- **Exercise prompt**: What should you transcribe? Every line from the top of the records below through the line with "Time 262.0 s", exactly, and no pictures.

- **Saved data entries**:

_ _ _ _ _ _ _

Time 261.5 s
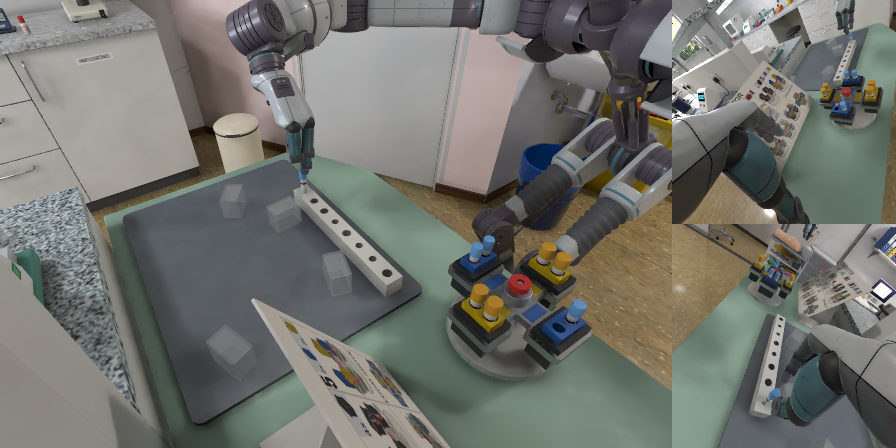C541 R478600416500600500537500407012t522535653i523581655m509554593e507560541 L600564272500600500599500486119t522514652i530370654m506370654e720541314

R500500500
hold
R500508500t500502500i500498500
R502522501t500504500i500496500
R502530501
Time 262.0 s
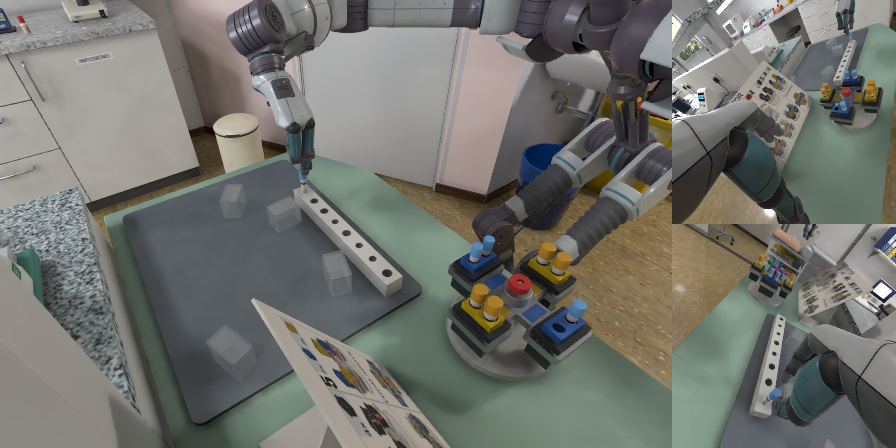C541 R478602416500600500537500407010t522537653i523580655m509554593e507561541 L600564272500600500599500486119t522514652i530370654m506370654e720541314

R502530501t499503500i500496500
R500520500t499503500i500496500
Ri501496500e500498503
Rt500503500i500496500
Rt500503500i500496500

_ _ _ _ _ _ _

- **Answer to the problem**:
Time 261.5 s
C541 R478600416500600500537500407012t522535653i523581655m509554593e507560541 L600564272500600500599500486119t522514652i530370654m506370654e720541314

R500500500
hold
R500508500t500502500i500498500
R502522501t500504500i500496500
R502530501
Time 262.0 s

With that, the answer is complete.